論壇熱線徹底斷了,屏幕上只剩下閃爍的「連接超時」字樣。姜川把那台發燙的筆記本電腦合上,發出一聲沉悶的「啪嗒」,像是給這場長達半年的拉鋸戰釘上了最後一顆棺材釘。窗外的天色依舊是那種死氣沉沉的青灰色,二月上海的風,穿過弄堂狹窄的弄口,發出類似於哨音的尖銳怪響。
他起身走到窗邊,樓下那輛賣手作的手推車還孤零零地停在原地。輪子陷在昨夜結冰留下的泥濘裡,車架上那些精緻的陶藝品,有些已經在深夜的冷風中凍裂了,露出裡面灰撲撲的胎體,醜陋得像是一場被戳穿的幻夢。梁老伯推著自行車經過,看都沒看那車一眼,車鈴聲搖晃著遠去,彷彿這世上從未有過姜川與裴崢的這場爭鬥。
姜川摸了摸口袋,只剩下一枚冷冰冰的硬幣和半包皺巴巴的煙。他想起幾個月前,裴崢還在那間裝修考究的咖啡館裡,端著架子談什麼「城市精英的生存邏輯」,那時候的裴崢,領帶打得一絲不苟,滿嘴都是槓桿與回報。現在呢?裴崢的ID成了論壇裡一個被群嘲的符號,他那點所謂的底氣,連同那筆不見光的流動資金,全成了這場寒潮裡的一抹泡沫。
姜川沒去撿那輛推車,他轉過身,把桌上那杯涼透了的咖啡倒進了水槽。水槽裡殘留的咖啡漬迅速結成了冰渣,看著讓人心裡發慌。他推開門,走進了同濟新村那條狹長、幽暗、永遠散發著陳年油煙味的弄堂。街角賣早點的攤位又掀開了蒸籠,白霧再次騰起,將路人的面孔模糊成一張張相似的、行色匆匆的皮囊。
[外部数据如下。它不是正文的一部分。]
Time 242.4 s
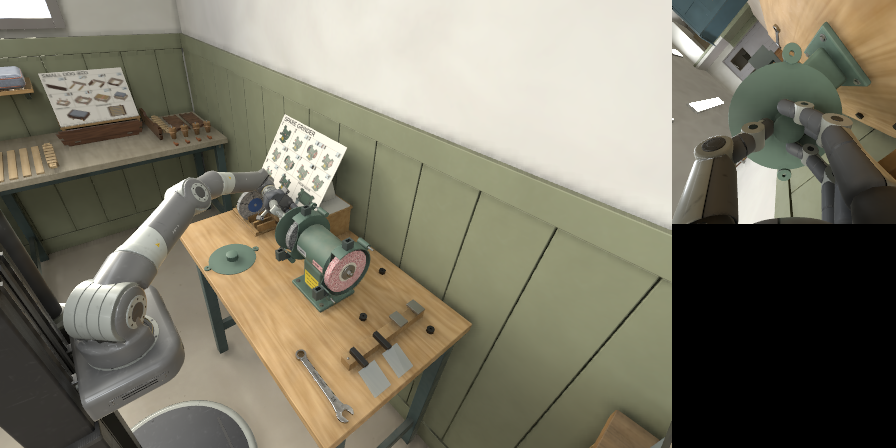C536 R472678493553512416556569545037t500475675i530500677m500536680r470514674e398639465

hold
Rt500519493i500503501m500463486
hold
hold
他看著前方,意識到自己其實和裴崢沒什麼兩樣,都是在這鋼筋水泥的縫隙裡,為了幾分利潤和面子,把最後一點體面磨成灰的窮苦人。這城市的規矩,從來不是給人講道理的,而是給人算死穴的。
姜川走進那陣白霧裡,心裡只剩下最後一個念頭:這日子就像過期的罐頭,吃下去反胃,扔了又可惜,到頭來,誰不是在泥坑裡打滾,還要裝作是在雲端飛行。